Kendisi gibi dünyanın varoluşundan beri ve şimdi kaç kişi böyle düşünmüştür ve de düşünüyordur, kim bilir. İç çekerek yeniden gerçek dünyaya geri dönüyor. Bunaltıcı hava kendini iyice hissettirirken o yeni yüzleri ve yeni yaşamları çemberine alıyor. Evet, çok değişik daha önce hiç görmediği türden bir karakter yanı başında arkadaşıyla sohbet ederek sanki çok büyük parkın en güzel yerinde yürür gibi trafiğe ve kalabalığa aldırış bile etmiyor. Hafif toplu, yuvarlak ve güleç yüzlü. Her daim neşeli ve rahat görüntüsü özendirecek türden. Melis, onun rahat ve etrafına fazla aldırmayan türden birisi olduğunu hemen görüyor.
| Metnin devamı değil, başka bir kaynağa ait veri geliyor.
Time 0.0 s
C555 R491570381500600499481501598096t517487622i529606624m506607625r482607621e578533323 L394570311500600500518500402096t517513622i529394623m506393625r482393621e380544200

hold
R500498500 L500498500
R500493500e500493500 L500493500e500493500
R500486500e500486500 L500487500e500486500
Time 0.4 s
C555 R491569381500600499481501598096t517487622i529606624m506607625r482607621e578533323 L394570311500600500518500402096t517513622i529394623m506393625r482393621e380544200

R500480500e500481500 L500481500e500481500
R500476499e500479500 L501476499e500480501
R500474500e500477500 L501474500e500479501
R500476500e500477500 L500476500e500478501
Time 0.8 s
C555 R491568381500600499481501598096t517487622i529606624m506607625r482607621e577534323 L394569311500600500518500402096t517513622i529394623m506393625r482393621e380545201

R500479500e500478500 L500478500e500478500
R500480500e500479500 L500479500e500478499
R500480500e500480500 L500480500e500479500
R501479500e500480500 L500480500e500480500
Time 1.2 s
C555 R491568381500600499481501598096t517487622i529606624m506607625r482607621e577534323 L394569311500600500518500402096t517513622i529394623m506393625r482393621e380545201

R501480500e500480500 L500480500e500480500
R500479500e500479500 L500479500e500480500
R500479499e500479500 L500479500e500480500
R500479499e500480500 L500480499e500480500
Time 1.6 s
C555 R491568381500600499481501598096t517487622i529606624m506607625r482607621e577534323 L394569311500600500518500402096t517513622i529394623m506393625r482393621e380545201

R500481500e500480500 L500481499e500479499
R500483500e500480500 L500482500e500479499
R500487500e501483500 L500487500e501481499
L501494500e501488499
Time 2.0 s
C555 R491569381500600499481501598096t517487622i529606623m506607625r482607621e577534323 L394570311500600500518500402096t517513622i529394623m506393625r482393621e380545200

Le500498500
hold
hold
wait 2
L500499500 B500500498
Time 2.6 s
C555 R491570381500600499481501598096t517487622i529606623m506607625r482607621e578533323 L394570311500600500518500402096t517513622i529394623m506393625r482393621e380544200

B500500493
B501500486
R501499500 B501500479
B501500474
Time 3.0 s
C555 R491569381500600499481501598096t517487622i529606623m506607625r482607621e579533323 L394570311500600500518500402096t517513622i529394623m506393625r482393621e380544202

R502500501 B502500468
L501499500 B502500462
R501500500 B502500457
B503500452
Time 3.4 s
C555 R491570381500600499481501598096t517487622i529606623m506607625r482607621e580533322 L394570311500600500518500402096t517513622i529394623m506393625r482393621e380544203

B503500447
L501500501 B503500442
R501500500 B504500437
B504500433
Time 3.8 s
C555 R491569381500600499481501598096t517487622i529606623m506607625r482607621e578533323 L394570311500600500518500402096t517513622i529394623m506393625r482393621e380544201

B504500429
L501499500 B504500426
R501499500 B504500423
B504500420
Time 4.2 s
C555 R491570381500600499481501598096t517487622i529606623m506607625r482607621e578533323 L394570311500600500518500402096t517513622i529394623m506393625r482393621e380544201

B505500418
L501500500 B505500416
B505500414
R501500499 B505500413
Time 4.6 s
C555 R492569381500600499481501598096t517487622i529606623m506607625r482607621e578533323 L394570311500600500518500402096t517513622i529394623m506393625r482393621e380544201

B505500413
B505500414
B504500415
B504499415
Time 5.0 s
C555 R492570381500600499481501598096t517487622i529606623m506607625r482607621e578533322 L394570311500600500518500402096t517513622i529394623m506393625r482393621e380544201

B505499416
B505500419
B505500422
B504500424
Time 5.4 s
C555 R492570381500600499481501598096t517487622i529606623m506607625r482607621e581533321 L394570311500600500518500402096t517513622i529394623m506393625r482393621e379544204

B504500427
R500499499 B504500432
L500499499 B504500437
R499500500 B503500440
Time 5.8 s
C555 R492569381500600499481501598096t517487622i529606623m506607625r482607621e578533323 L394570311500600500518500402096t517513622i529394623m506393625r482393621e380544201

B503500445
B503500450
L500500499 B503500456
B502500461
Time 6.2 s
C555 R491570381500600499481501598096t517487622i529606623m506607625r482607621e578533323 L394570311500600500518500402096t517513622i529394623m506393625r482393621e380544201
Keşke kendisi de öyle olabilse. Takıntılarını, düşüncelerini, empatisini bir kenara bıraksa ve hayatı hep aldırmadan yaşasa.

Bu yeni kişilik onu tekrar düşüncelere geri döndürüyor. Başkalarında gördüklerini bir insan davranışı olarak önce kendinde arıyor. Kendinin nasıl bir karakteri vardı acaba? Dışarıdan bakana nasıl görünürdü? Uzunca bir duraksamadan sonra bu konuda hiçbir fikri olmadığını fark etti. Genelde içine kapanık, düşünceli ve hassas bir yapısı vardı. Ama kendisinin yaptığı gibi yüzünden bunu okuyanlar oluyor muydu? Başkaları düşüncelerini ve karakterini kestirebiliyor muydu? Onun kadar bu konuda maharetlisi bulunur muydu?..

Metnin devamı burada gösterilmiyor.